Saturday, August 02, 2008
Heroism Is Not A Joke
Sometimes it takes a bad character to convey the message we all could do with - a very simple note but with an immense weight of significance.

It would cleanly suggests that we can learn from just about anyone, be it a sought after felon, an astute and successful businessman, a bright student with full-ride (and mostly deserved) scholarship to study abroad, a well-liked politician, an out of favor rock band, a hopeless boy who have been dumped by his girlfriends for a record of 6 times, a blogger who sounds exceptionally genius and critical on the web but in reality a mute, an average football fan who thinks he is better than any player in the Premier League just by watching them play on live telecast, a hardworking Char Koay Teow seller, anyone you name it.

But us being us, we stick to the customary fixation of learn from only the best and brightest, until our mind made too one-dimensional to see the other side of the coin, the story, the cost that we fear to be one.

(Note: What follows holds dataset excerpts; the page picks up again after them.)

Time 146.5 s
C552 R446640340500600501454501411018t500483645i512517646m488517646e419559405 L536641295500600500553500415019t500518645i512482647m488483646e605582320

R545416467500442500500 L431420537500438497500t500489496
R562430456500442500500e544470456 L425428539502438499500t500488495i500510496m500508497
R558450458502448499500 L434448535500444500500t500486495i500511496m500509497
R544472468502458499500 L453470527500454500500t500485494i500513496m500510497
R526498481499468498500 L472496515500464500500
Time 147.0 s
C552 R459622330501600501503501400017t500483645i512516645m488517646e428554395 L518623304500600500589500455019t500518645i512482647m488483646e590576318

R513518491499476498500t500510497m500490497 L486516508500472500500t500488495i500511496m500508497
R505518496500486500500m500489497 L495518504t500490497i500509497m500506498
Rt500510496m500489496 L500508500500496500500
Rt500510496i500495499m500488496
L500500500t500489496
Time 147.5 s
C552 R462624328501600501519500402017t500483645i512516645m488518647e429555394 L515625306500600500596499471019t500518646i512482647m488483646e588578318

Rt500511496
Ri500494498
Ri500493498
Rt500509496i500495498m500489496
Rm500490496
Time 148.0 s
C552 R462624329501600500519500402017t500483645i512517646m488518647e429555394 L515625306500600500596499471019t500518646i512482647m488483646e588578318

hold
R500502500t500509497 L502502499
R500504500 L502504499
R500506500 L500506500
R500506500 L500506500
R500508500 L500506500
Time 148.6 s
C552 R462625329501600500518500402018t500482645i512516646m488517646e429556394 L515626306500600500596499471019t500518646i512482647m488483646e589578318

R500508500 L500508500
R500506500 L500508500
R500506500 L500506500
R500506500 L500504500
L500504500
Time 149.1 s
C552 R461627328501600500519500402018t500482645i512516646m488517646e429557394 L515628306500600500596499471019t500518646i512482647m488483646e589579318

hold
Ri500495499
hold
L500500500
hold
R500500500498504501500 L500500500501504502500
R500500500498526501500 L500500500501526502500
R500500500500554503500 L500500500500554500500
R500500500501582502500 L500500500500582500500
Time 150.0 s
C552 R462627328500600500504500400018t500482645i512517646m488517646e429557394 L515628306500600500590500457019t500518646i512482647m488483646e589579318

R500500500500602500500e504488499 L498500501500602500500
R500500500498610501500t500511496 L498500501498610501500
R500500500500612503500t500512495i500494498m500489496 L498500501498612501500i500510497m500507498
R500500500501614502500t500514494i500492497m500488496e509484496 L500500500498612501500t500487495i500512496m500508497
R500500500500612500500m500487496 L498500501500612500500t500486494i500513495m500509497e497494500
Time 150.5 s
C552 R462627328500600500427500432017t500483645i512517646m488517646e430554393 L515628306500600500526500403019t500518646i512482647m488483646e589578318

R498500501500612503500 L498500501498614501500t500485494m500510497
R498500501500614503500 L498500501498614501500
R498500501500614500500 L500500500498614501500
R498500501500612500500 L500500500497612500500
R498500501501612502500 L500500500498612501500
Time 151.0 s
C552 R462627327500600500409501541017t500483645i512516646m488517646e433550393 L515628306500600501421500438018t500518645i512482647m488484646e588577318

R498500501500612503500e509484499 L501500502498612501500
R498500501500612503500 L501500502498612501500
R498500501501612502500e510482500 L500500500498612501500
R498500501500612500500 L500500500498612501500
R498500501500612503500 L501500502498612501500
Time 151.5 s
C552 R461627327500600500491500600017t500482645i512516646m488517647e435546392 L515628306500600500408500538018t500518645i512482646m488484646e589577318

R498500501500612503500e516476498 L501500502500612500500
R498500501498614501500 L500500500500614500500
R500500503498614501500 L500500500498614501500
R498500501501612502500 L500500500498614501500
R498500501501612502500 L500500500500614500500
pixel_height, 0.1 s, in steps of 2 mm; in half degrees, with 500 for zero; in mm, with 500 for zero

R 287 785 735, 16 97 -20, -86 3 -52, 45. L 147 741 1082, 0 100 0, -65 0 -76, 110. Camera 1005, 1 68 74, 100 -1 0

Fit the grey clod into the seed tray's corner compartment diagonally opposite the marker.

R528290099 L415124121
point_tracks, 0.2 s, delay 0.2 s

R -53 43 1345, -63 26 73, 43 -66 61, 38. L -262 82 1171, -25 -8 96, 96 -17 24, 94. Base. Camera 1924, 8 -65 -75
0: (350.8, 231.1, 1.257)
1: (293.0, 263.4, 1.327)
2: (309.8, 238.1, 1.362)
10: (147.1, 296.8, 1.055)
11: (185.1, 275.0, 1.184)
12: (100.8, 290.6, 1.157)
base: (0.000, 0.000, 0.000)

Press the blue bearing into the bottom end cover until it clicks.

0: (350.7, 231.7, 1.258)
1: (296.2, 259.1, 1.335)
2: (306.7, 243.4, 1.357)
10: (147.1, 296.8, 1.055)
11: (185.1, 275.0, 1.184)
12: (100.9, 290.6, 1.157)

Our concept of heroism is indeed a pathetic one. A short example is about the fuss of the short tempered Hang Jebat and camaraderie turncoat in Hang Tuah who were raised as the epitome of Malay heroism (I can help of being with this unreasonable arrogance, but this is how I see this) – when we care more about the defenders of the throne, counterfeit loyalties rather than the focal point of the triumph of the throne itself, the embodiment, the idea that makes today as what it is in reality.

A hero is not what we really need. All we need is to have, or nurture the hero potential, the quality in our own self, and with our own line of ways.

Dignity, responsibility and passion should be the ingredients in nurturing the hero we all need, or want to be. You are a hero by just owning up to your mistakes and take responsibility for your actions.

That would snap a clear photograph on why we don’t have many of those around – because we think failing is a failure, rather than a way to learn.

Thanks Joker for this one (although it came on screen only once albeit the movie’s stretched show time). No doubt, if not the decade, the year’s best movie catchphrase.

Why so serious?

P.S. I don’t think I sound political. Tak baik tuduh tuduh.